Подвиги Васьки вообще нарушали весь мирный строй дачной жизни. Они достигли апогея, когда «закурил» его таинственный жилец, какой-то Иван Павлыч. Раз ночью они вдвоем напугали всю улицу. Мы уже ложились с Пепкой спать, когда послышалось похоронное пение.
– Кто-то из дачников умер, – сделал предположение Пепко.
Но дачник умер бы у себя на даче, а пение доносилось с улицы. Мы оделись и попали к месту действия одними из первых. Прямо на шоссе, в пыли, лежал Васька, скрестив по-покойницки руки на груди. Над ним стоял какой-то среднего роста господин в военном мундире и хриплым басом читал:
– О бла-женн-ном ус-пе-нии веч-ный по-кой по-да-а-аждь, господи… Вновь преставленному рабу твоему Василию… И сотвори ему ве-е-ечную па-а-мять!..
– Господин, так невозможно, – уговаривал городовой, – Иван Павлыч, невозможно-с… Помилуйте, этакое, можно сказать, безобразие. Васька, вставай… Вот я тебя, кудлатого, как начну обихаживать. Иван Павлыч, голубчик, терпленья нет.
– Па-азвольте… – азартно отвечал Иван Павлыч, наступая на городового. – А ежели он, Васька, хочет принять христианскую кончину? Невозможно?
– Иван Павлыч, то есть никак невозможно… Васька, вставай!
Произошла целая история. Сбежались дачники и приняли участие. Кто-то уговорил Ивана Павлыча уйти в ресторан, а Васька попал в руки городового. Он защищался отчаянно, пока не обессилел.
– Н-на, получай… – хрипел Васька, отдавая свою особу в руки правосудия. – Только не подавись, смотри.
– Ты у меня разговаривать, идол?
– А ты зачем по скуле?.. Разве это порядок? Да я тебя…
За вычетом этих маленьких неудобств, как озорничество дачного мужика Васьки, дачная жизнь катилась тихо и мирно. Удобства для наблюдения этой жизни были на каждом шагу, и я любил бродить около дач, особенно в дальних уголках, как деревушки Кабаловка и Заманиловка. Там были такие милые дачки, прятавшиеся в лесу. И, должно быть, там жилось хорошо. По крайней мере мне так казалось… Я часто встречал импровизированные кавалькады, возвращение с веселых пикников, просто прогулки и втайне завидовал этим счастливым людям, особенно сравнивая свое собственное положение. Оставшаяся в Петербурге «академия» и наши знакомые швеи здесь заменились пьяницей-немцем и хористками, – обмен не особенно выгодный. Меня начинала мучить какая-то смутная жажда жизни, и я презирал обстановку и людей, среди которых приходилось вращаться. В самом деле, что это за жизнь и что за люди – стыдно сказать. А время проходит, те лучшие годы, о которых говорит поэт. От природы я был всегда склонен к мечтательности, а здесь для этих упражнений материал представлялся кругом. Я ставил себя в разные геройские положения, создавал целые сцены и романы и даже удивлялся своей собственной находчивости, остроумию и непобедимости. Природная скромность и застенчивость сменялись противоположными качествами. О, я хотел жить за всех, чтобы все испытать и все перечувствовать. Ведь так мало одной своей жизни, да и та проходит черт знает как. Очень незавидное существование бедняка-студента, заброшенного среди чужих людей. Можно было, конечно, познакомиться с приличным обществом, но тут являлось неразрешимое препятствие: не было подходящего костюма, а появиться где-нибудь в зверином образе – смешно. Оставалось продолжать роль «оригинала», которая делалась тяжелой именно теперь, когда просто хотелось жить, как жили все другие, не оригиналы.

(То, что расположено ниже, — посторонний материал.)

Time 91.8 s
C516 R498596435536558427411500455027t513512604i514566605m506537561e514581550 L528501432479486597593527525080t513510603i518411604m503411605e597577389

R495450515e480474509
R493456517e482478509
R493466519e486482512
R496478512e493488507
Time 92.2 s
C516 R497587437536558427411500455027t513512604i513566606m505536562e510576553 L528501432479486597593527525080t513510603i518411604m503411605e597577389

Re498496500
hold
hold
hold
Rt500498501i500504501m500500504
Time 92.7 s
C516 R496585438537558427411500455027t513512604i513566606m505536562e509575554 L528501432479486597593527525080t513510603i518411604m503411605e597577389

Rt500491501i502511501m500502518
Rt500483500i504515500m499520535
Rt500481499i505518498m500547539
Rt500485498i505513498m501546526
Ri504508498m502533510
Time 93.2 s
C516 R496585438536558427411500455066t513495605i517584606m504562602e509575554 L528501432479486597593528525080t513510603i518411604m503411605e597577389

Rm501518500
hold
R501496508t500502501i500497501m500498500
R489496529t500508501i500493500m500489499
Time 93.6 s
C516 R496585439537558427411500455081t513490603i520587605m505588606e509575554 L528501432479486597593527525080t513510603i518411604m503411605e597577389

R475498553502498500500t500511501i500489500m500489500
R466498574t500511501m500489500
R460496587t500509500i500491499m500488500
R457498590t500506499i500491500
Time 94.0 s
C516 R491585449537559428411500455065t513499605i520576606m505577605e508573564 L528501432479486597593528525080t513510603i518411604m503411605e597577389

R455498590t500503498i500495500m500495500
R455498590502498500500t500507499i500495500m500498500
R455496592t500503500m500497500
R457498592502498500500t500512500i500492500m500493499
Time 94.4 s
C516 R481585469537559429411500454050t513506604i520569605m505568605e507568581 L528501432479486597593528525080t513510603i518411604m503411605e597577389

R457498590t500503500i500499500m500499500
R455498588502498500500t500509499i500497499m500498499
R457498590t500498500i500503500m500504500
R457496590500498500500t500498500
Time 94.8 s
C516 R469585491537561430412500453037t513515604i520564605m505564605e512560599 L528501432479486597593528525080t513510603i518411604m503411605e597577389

Иногда на меня находило какое-то глухое отчаяние. Ведь вся жизнь так пройдет, меж пальцев, все только будешь собираться жить и думать, что настоящее гнусное положение только пока, так, а завтра начнется уже суть жизни. Я знал, как много людей изживают всю жизнь с этой дешевенькой философией и получают счастливые завтра только там, после смерти. Ведь так страшно жить, наконец, да и не стоит. За этим унылым настроением наступала реакция, и я говорил себе: «Нет, постойте, я еще буду жить и добьюсь своего… Все вы, которые сейчас наслаждаетесь жизнью в полную меру, будете мне завидовать… Да… да, и еще раз да!» Основанием для таких гордых мыслей служил мой роман: вот напишу, и тогда вы узнаете, какой есть человек Василий Попов… Средство было самое верное, а остальное – вопрос времени. Мое мечтательное настроение переходило почти в галлюцинации, до того я видел живо себя тем другим человеком, которого так упорно не хотели замечать другие. Наша дачная лачуга и общий склад существования заставляли думать об иной жизни.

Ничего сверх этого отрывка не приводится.